Love of the Game

Krannert website wizard Kris Knotts plays to win

Kris Knotts likes to play games. No, not the kind you read about in some Mars/Venus relationship book, but actual, physical board games (or their digital equivalents).

Kris Knotts

Kris Knotts applied his gaming skills in thinking and strategy to his studies in the Weekend MBA program. (Photo by Mark Simons)

“I probably have over 150 board games,” he says. “Trying to choose a favorite is difficult.”

And these aren’t the Monopoly or Chutes and Ladders variety, either. Knotts loves games that involve strategy and team building, where he can use his skills — not the luck of the dice — to gain advantage.

So what does playing games have to do with Knotts’ job as Krannert’s web development and marketing analytics director? As it turns out, plenty.

Knotts sees gamification — the concept of using game thinking and strategy in nongame contexts — as integral to creative and effective people management and problem solving at his job.

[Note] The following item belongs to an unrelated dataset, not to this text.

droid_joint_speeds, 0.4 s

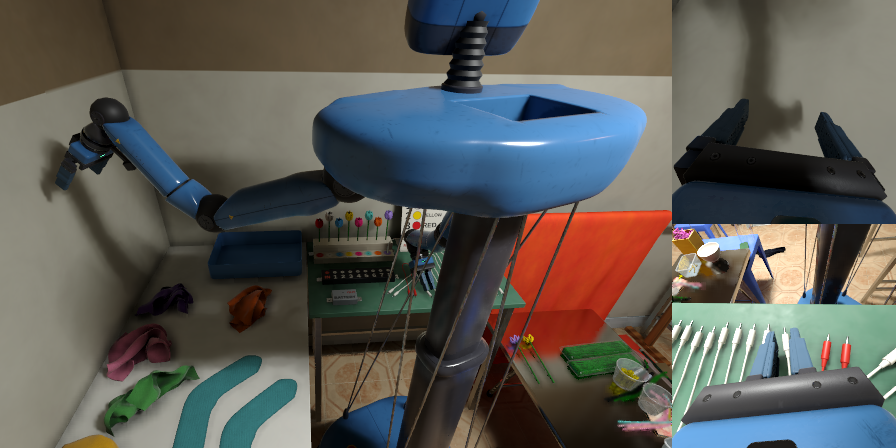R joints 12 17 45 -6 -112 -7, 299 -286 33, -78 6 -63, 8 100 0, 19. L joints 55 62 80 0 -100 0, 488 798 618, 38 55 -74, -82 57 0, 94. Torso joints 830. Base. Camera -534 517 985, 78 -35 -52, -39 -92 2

“I had an elective class on gamification in my Weekend MBA program, and that idea of taking games into the boardroom is perfect for me,” he says. “I was able to take that concept and apply it immediately. I love the idea of having fun while solving problems.”

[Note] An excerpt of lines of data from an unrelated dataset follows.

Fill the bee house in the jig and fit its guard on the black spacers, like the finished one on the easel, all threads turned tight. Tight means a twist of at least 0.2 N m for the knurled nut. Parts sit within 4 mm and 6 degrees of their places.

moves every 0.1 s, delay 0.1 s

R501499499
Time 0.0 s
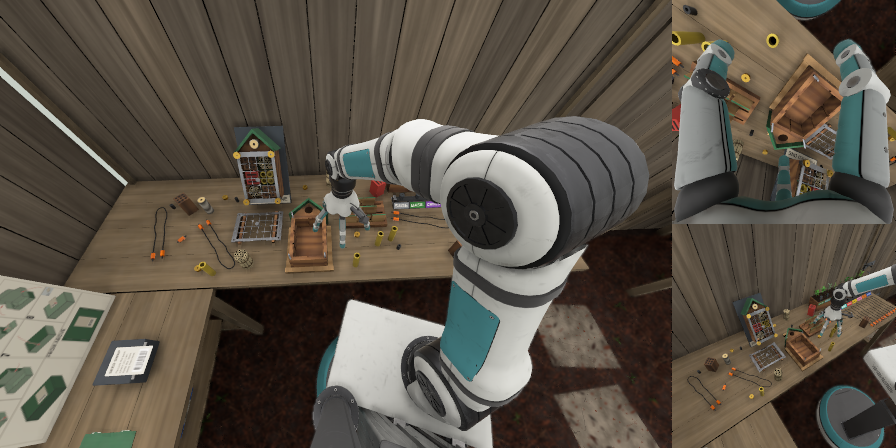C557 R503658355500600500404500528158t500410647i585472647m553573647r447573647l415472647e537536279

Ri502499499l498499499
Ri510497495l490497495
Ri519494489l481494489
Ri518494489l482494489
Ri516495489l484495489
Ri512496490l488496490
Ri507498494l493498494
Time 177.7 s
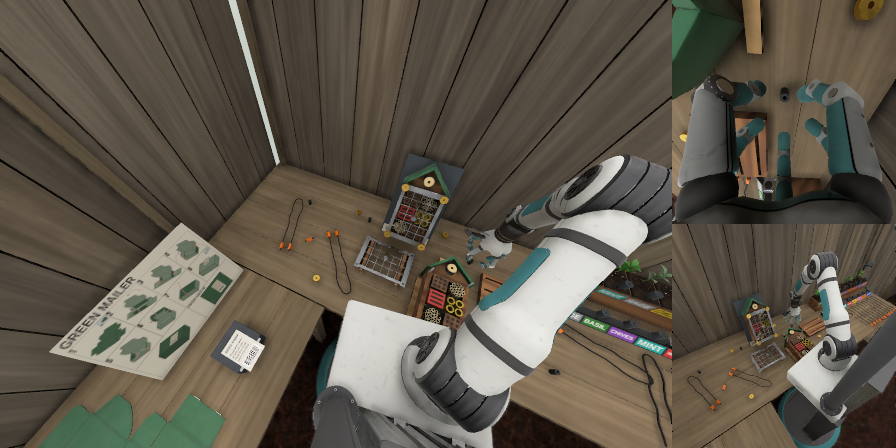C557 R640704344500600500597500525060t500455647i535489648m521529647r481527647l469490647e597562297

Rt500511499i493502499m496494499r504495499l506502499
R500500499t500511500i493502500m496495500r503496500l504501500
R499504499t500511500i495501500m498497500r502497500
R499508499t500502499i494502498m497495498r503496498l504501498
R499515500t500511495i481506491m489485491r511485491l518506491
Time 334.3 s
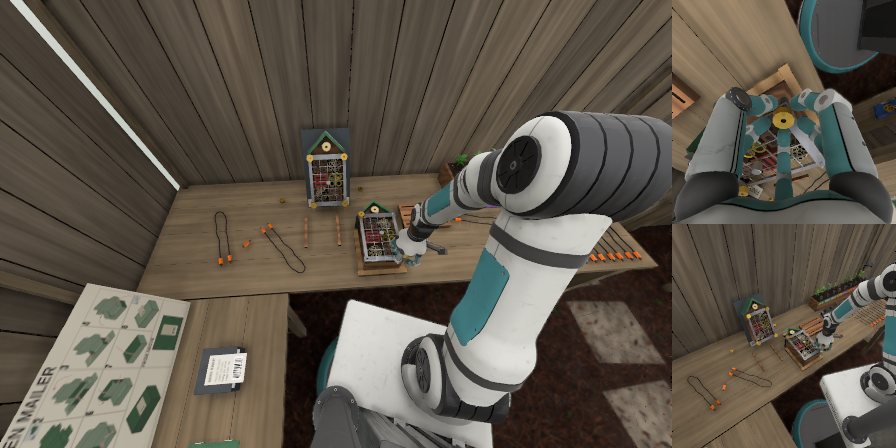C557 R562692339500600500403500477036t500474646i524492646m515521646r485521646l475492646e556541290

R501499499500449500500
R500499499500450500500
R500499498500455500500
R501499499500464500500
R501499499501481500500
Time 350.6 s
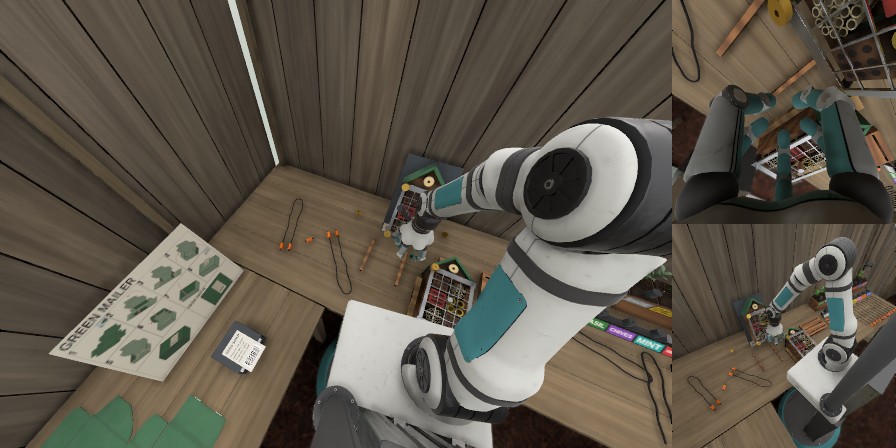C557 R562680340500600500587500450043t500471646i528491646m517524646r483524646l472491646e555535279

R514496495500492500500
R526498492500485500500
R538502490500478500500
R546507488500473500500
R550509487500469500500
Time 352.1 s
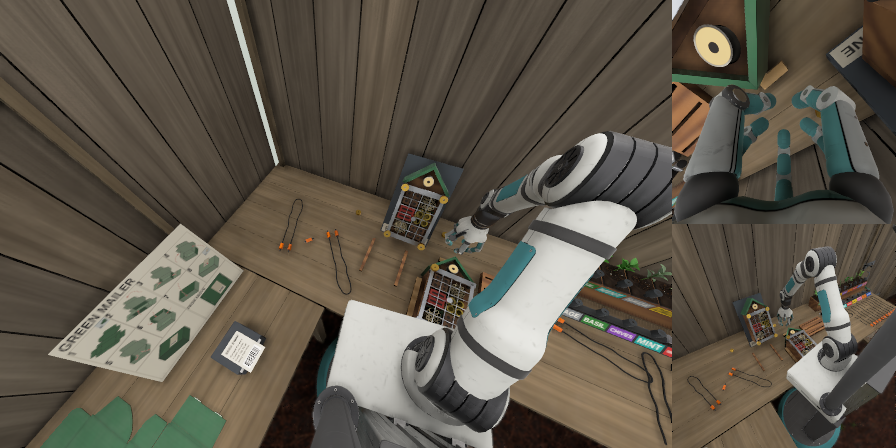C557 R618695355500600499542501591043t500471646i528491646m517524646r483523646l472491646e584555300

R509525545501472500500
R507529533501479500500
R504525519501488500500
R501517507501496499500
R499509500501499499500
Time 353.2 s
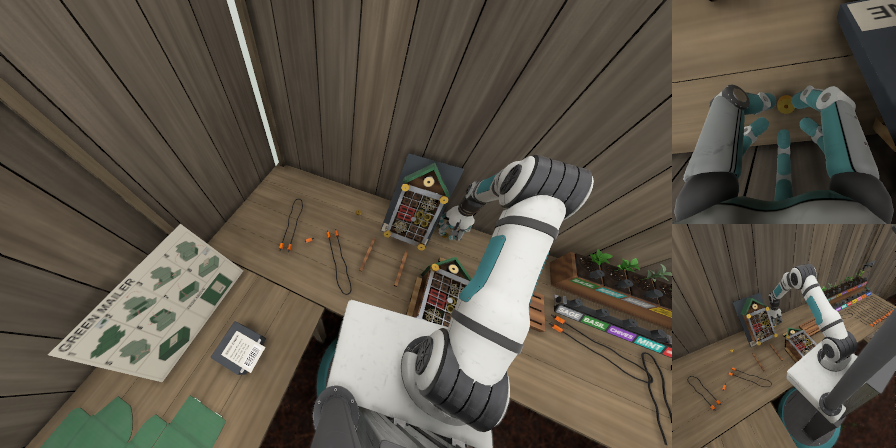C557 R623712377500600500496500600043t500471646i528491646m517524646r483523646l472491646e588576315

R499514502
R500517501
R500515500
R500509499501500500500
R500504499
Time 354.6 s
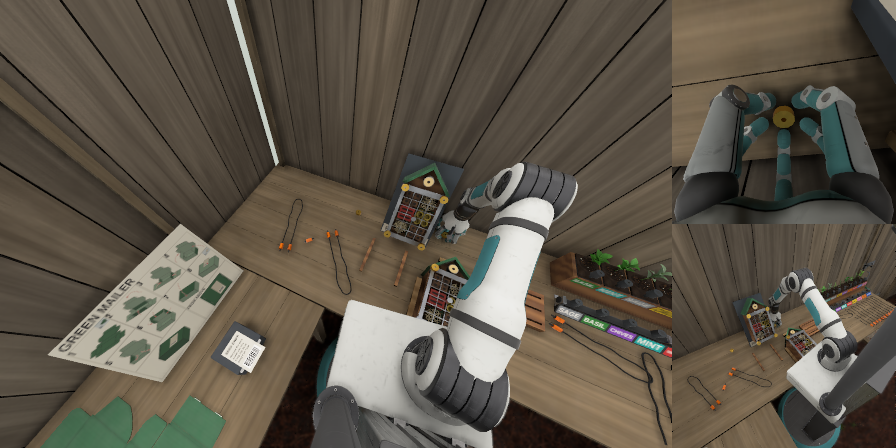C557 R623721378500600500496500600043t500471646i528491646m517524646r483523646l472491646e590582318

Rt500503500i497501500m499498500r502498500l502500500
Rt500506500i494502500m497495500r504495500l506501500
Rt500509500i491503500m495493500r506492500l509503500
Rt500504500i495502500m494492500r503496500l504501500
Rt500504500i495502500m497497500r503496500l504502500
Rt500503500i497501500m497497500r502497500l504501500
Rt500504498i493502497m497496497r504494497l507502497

And Knotts has had to solve a lot of challenges in his tenure at Purdue. He started out as a web and technical specialist in Purdue Marketing Communications, then moved over to Krannert in 2007. Knotts currently leads a team of three on the web team at Krannert. That includes a writer and a graphic/video specialist.

Knotts is the site’s chief programmer and oversees Krannert’s website strategy and presence, which has only grown in importance over the years Knotts has been on the job.

“When I started, we came to the realization that the website is doing as much or more than all of the written material we produce,” he says. “When it comes to recruiting students, many times the website is our first touch point.”

His mission when he came to Krannert was to improve the website so that the content and design was accurate, fresh, interesting, interactive and relevant, especially to prospective students. Since he’s been on the job, the site has undergone about a half-dozen redesigns, and it was one of the first responsive websites at Purdue.

Knotts says constantly reevaluating the school's web presence involves feedback from the Krannert and wider Purdue communities. He has come to the conclusion that a website should be redesigned as many times as needed, even though he admits that “we’ve created a challenge for ourselves.”

As easy as 1, 2 …

Developing and maintaining quality websites can be a struggle to a lot of departments and organizations — both inside and outside Purdue — but Knotts says the fine details and bells and whistles are much less important than two main necessities.

“First, you shouldn’t really think of it as a website. Everything is based on good content,” he says. “Second, get involved with your web community. Purdue has user groups for content, and I lead a user group on Cascade (a content management system). Get involved so you have a network of people in the same boat as you. This is especially important for people in charge of websites that don’t have technical expertise in content or websites.”

Knotts is considered one of Purdue’s foremost experts on creating responsive website designs and in ensuring that websites are accessible for those with vision or hearing impairments. He is a member of Purdue’s Web Accessibility Committee and a 2011 recipient of the Focus Award, given to those at Purdue who make outstanding contributions to furthering the University's commitment to disability accessibility and diversity.